One thing that a universe $U$ gives you is that the sets and function in it form an internal full subcategory $USet$ of your ambient category $Set$ of sets . The idea is that the collection of objects forms a set, hence an object of $Set$. Then the collection of functions in $U$ from $X$ to $Y$, say, forms a set $USet(X,Y)$. However, the 'fullness' condition is that we can consider $X$ and $Y$ themselves as objects of $Set$, by considering the sets of their elements, $\underline{X} := Set(1,X)$$\underline{X} := USet(1,X)$ and $\underline{Y} := Set(1,Y)$$\underline{Y} := USet(1,Y)$ respectively, and then the set of functions $Set(\underline{X},\underline{Y})$ is the same as the set of functions $USet(X,Y)$ (isomorphic, not equal, generally). This is what Zhen refers to when he mentions hom-sets are preserved.
Notice here that $X$ and $Y$ are not sets, rather they are functions $1 \to Obj(USet)$, and to see them as sets we have to externalise them (note that for a category theorist, functions aren't necessarily sets).
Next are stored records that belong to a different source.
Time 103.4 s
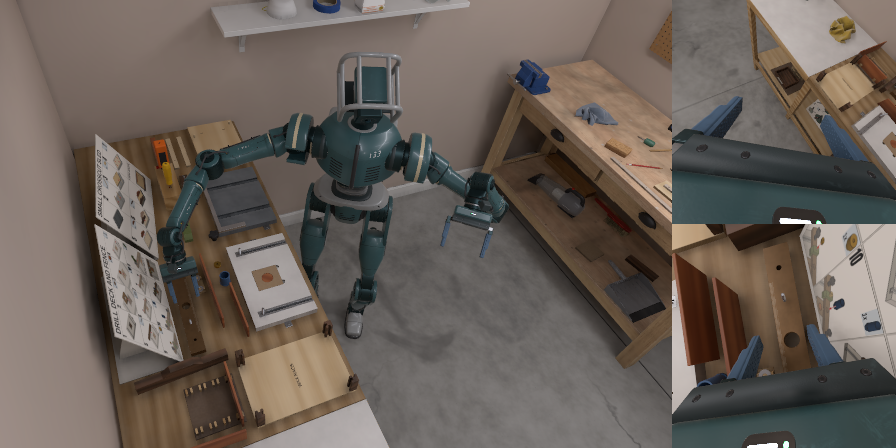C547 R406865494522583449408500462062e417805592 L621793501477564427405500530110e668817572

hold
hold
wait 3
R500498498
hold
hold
For category theorists: a universe gives you a logical, full sub-fibred-topos of the fibred topos $cod\colon Set^\mathbf{2} \to Set$, and this definition extends to any topos $E$ replacing $Set$. This is a much nicer (from a category-theoretical perspective), and purely category-theoretic definition of a universe, independent of how one defines the category of sets. To consider only a model of set theory, one would take a model of the geometric theory 'well-pointed topos with AC and NNO' in $Set$, or worse (:-P) an internal relation modelling $\in$ from ZFC. You would have no control on the hom-sets of such a thing, and there would be no relation between 'internal' truth and 'external' truth.